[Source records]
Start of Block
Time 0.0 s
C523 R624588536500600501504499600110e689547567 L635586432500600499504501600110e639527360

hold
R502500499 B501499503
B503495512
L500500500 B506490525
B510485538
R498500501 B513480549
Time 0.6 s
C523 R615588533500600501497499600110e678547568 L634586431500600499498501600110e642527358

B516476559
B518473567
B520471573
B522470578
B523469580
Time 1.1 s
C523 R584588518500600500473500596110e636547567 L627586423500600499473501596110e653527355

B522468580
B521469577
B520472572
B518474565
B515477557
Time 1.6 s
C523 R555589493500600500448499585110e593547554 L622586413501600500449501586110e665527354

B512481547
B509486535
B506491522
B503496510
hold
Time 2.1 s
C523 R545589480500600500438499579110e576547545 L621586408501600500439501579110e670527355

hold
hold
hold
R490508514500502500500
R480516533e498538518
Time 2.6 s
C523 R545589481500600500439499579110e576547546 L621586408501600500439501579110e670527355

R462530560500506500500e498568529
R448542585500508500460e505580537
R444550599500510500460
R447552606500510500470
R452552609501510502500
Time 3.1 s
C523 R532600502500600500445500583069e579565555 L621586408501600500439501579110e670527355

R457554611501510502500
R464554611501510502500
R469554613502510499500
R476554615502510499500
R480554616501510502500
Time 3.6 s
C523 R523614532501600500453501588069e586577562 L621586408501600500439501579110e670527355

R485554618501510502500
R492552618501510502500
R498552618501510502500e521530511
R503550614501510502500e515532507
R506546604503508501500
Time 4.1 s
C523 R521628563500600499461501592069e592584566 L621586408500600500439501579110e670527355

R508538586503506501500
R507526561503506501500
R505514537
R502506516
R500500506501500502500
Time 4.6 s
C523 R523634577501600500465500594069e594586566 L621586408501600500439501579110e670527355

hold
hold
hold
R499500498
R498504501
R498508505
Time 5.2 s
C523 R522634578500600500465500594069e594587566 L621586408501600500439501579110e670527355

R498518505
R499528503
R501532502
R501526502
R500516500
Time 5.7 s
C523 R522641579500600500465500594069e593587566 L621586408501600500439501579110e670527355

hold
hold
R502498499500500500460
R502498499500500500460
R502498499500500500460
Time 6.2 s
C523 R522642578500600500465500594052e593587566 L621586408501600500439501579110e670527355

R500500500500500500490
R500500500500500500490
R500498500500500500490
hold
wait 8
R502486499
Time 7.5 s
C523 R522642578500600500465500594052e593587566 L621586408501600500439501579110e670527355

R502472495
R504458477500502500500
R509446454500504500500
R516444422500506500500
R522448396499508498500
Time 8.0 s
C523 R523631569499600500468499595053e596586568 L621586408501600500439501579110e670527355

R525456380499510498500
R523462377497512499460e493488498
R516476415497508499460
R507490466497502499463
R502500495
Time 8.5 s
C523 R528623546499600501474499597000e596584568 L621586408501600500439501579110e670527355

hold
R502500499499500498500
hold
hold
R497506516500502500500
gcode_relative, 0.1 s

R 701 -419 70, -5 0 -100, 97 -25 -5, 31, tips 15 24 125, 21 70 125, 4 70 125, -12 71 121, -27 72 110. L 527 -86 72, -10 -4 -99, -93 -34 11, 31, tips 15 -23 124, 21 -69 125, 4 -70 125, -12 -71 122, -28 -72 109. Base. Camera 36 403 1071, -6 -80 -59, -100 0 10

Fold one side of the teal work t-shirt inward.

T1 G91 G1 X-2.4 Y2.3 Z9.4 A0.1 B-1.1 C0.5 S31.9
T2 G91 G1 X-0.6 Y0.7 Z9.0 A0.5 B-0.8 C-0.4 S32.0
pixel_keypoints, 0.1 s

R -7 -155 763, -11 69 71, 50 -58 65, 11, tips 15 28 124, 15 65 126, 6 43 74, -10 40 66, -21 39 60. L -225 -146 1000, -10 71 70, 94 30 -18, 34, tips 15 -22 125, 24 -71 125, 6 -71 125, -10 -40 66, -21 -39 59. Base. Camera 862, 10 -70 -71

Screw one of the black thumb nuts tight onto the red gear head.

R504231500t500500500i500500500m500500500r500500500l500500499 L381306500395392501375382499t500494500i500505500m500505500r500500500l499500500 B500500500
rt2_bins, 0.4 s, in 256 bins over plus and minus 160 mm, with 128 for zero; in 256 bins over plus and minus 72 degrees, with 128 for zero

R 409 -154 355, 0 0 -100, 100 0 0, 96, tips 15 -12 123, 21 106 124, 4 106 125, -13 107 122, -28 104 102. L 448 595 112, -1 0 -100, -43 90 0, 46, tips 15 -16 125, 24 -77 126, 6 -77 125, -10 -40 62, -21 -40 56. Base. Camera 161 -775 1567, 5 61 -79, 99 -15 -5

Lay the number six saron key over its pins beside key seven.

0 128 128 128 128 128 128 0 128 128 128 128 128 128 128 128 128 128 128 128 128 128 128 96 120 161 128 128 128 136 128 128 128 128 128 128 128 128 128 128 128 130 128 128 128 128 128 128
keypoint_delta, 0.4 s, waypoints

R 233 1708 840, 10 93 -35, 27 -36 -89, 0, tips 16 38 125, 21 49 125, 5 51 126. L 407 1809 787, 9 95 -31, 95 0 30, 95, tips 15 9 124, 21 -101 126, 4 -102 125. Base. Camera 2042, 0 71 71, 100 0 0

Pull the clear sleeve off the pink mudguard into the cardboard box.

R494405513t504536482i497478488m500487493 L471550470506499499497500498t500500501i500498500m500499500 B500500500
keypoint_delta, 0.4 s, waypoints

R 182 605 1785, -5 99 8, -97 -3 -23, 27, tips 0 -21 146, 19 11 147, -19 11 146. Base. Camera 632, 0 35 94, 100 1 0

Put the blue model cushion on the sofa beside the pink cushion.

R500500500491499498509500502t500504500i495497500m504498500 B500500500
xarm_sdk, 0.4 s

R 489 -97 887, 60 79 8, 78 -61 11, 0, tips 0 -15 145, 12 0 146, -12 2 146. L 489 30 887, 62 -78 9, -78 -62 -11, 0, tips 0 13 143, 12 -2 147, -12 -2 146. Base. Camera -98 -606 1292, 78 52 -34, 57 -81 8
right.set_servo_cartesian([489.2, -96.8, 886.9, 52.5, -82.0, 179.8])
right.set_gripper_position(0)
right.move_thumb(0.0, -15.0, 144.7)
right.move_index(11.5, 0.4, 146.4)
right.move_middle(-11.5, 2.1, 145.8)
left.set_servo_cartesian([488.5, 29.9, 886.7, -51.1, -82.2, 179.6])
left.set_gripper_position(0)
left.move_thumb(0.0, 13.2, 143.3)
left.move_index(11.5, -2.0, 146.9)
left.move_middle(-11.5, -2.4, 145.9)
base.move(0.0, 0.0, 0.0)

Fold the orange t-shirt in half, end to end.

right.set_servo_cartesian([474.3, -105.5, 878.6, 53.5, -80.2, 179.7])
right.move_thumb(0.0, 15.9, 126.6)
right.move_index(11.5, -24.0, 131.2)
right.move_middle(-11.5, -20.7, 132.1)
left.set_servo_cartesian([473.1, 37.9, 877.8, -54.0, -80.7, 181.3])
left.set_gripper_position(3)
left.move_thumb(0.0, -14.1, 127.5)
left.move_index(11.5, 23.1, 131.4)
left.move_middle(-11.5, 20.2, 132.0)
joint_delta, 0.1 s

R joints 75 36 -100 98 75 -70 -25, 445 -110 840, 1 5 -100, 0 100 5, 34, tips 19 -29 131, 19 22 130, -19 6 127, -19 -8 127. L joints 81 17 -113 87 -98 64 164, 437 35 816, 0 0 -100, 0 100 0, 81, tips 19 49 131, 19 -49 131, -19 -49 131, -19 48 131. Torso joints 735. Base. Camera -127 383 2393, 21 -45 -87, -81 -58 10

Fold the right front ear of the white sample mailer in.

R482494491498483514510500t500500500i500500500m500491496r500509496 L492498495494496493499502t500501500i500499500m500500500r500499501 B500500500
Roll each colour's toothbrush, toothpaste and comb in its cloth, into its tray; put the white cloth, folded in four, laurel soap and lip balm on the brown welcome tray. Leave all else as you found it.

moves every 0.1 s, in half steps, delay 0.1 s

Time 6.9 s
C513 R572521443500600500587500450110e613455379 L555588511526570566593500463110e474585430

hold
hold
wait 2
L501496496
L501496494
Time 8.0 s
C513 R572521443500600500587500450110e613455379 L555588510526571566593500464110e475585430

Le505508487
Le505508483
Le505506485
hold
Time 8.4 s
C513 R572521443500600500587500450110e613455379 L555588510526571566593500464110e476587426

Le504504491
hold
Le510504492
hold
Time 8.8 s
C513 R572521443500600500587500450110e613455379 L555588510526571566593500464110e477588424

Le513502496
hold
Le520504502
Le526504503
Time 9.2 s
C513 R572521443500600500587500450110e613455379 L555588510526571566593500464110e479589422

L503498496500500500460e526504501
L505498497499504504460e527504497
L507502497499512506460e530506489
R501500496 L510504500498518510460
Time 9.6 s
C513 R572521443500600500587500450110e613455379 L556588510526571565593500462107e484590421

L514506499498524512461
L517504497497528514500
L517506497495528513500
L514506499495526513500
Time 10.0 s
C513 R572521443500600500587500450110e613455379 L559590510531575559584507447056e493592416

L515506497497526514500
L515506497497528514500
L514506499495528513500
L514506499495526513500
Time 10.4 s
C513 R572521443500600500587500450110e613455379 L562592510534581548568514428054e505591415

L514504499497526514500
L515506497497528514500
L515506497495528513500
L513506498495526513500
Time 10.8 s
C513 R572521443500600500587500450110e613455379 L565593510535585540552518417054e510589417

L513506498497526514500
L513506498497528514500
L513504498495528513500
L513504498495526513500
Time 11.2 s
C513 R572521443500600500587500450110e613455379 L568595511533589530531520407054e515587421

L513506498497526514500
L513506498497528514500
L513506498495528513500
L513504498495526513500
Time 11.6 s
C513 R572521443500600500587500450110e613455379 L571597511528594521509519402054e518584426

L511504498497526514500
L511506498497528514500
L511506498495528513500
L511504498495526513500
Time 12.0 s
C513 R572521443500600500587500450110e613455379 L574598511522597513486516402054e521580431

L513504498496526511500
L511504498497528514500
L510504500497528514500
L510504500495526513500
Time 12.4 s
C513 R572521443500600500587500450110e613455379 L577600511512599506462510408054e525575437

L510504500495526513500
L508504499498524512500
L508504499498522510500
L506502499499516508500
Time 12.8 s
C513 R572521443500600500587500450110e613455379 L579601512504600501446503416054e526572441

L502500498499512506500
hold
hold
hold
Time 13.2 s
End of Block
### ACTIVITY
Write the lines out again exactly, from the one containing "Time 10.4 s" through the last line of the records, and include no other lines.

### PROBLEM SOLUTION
Time 10.4 s
C513 R572521443500600500587500450110e613455379 L562592510534581548568514428054e505591415

L514504499497526514500
L515506497497528514500
L515506497495528513500
L513506498495526513500
Time 10.8 s
C513 R572521443500600500587500450110e613455379 L565593510535585540552518417054e510589417

L513506498497526514500
L513506498497528514500
L513504498495528513500
L513504498495526513500
Time 11.2 s
C513 R572521443500600500587500450110e613455379 L568595511533589530531520407054e515587421

L513506498497526514500
L513506498497528514500
L513506498495528513500
L513504498495526513500
Time 11.6 s
C513 R572521443500600500587500450110e613455379 L571597511528594521509519402054e518584426

L511504498497526514500
L511506498497528514500
L511506498495528513500
L511504498495526513500
Time 12.0 s
C513 R572521443500600500587500450110e613455379 L574598511522597513486516402054e521580431

L513504498496526511500
L511504498497528514500
L510504500497528514500
L510504500495526513500
Time 12.4 s
C513 R572521443500600500587500450110e613455379 L577600511512599506462510408054e525575437

L510504500495526513500
L508504499498524512500
L508504499498522510500
L506502499499516508500
Time 12.8 s
C513 R572521443500600500587500450110e613455379 L579601512504600501446503416054e526572441

L502500498499512506500
hold
hold
hold
Time 13.2 s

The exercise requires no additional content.